The 10-m surface winds (u10 and υ10) and surface stresses (τx and τy) from the ERA5 reanalysis (European Centre for Medium-Range Weather Forecasts fifth-generation reanalysis for the global climate and weather; Hersbach et al. 2018a, 2020) between 55° and 63°S (the latitude limits of Drake Passage) are used to derive statistically robust, empirical time-evolving PDFs in the Southern Hemisphere (SH) between 1979 and 2017. The latitude limits are chosen such that the wind patterns and fronts over the ocean are solely driven by extratropical storms, rather than by flow around topography or subtropical dynamics (Figs. 1a,b). This region also coincides with the areas of most intense and most frequent extratropical storms over the SO (Turner et al. 1996; Hoskins and Hodges 2005; Lim and Simmonds 2007). The same analysis for a broader latitude range leads to similar results, albeit with increased noise levels (appendix A; Gille 2005).

Fig. 1.
Fig. 1.

(a) Surface wind stress magnitude over the Southern Ocean on 19 Jul 2000. Data from the Drake Passage range are in red shading. (b) Zonal surface winds u10 for the same date as in (a).

Citation: Journal of Climate 34, 13; 10.1175/JCLI-D-20-0629.1

Note that these surface winds differ from zonal-mean zonal winds or even meandering jets (Fig. 1), also indicated by the fact that the surface eddy kinetic energy exceeds the mean surface kinetic energy by about a factor of 2 (Lin et al. 2018, 2020). However, the midlatitude zonal-mean jet and surface wind variability are still related, as detailed in section 7a.
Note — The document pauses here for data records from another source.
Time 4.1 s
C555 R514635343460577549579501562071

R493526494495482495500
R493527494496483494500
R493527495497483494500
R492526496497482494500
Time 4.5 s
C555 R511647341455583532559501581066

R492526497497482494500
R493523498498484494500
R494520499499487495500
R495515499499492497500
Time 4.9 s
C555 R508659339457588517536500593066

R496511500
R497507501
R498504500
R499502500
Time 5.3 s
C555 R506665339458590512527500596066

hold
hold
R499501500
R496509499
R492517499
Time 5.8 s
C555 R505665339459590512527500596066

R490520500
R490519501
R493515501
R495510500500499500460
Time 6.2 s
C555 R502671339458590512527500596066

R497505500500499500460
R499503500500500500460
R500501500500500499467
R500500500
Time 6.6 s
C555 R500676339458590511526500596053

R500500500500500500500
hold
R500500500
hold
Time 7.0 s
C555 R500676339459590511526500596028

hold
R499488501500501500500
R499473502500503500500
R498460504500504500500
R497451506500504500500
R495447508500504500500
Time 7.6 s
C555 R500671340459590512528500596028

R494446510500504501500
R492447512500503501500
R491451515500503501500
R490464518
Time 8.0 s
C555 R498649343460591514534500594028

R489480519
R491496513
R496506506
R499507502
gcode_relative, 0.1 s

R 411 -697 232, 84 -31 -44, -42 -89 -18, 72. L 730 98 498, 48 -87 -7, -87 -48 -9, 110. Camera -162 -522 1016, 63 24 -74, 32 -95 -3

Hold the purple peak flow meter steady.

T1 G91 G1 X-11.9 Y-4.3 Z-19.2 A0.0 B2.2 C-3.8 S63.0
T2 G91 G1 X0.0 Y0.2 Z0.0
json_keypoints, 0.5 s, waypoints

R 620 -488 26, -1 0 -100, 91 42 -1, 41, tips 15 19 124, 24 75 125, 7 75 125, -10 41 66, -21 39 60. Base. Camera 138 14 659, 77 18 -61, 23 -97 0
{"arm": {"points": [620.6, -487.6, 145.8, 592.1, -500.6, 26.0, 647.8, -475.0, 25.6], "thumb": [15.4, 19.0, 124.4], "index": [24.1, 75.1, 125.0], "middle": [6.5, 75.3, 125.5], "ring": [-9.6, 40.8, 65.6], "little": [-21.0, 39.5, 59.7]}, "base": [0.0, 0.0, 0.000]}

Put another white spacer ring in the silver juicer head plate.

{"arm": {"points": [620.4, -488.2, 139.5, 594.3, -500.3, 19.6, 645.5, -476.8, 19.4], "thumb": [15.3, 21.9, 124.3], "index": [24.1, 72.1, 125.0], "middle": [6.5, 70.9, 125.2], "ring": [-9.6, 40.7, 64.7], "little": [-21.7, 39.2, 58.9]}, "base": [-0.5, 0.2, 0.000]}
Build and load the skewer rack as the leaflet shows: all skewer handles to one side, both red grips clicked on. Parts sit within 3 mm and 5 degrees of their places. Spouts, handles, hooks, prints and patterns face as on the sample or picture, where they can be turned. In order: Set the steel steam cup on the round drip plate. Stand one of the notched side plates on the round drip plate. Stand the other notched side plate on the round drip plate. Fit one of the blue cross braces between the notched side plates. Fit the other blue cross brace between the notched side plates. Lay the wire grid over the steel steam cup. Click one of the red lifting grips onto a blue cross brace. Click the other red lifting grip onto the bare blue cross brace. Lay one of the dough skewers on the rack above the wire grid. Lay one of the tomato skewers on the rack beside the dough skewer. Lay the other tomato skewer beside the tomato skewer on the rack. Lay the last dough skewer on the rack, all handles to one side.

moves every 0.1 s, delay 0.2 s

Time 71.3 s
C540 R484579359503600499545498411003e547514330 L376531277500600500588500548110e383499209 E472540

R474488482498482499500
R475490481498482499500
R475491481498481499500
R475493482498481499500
Without any prior averaging, the hourly and 0.25° data are divided into 5-day chunks starting on 1 January each year. (Leap years have a 6-day chunk at the end of February for computational convenience.) Five-day chunks are selected in order to capture the characteristic time scale of baroclinic wave activity (Blackmon 1976; Wallace et al. 1988; Randel and Held 1991). The 5.4 × 106 data points in each block (1440 longitudes × 31 latitudes × 120 h) are used to derive joint histograms of winds and stresses in the zonal and meridional directions for every 5-day period between 1979 and 2017 (see the example PDFs in Fig. 2). Histograms of only the zonal or meridional components are derived from the joint histograms by summing in the respective orthogonal direction. All histograms are then represented as probability density functions D(u, t) or D(τ, t) by dividing by the bin width and the total number of data points used in the respective 5-day mean.

Fig. 2.
Fig. 2.

(a) Zonal wind PDFs for the 1-h time step shown in Fig. 1b (dashed black line), 5-day periods including this time step (thick black line, white shading), and the climatology (thin black line with filled gray area). The background coloring corresponds to the color scale in Fig. 1b. (b) As in (a), but for the meridional wind component. (c) The corresponding joint wind PDFs for a 5-day time step and the climatological joint distribution in black contours in 4 × 10−4 intervals. The black dash-dotted lines indicate the climatological distribution medians.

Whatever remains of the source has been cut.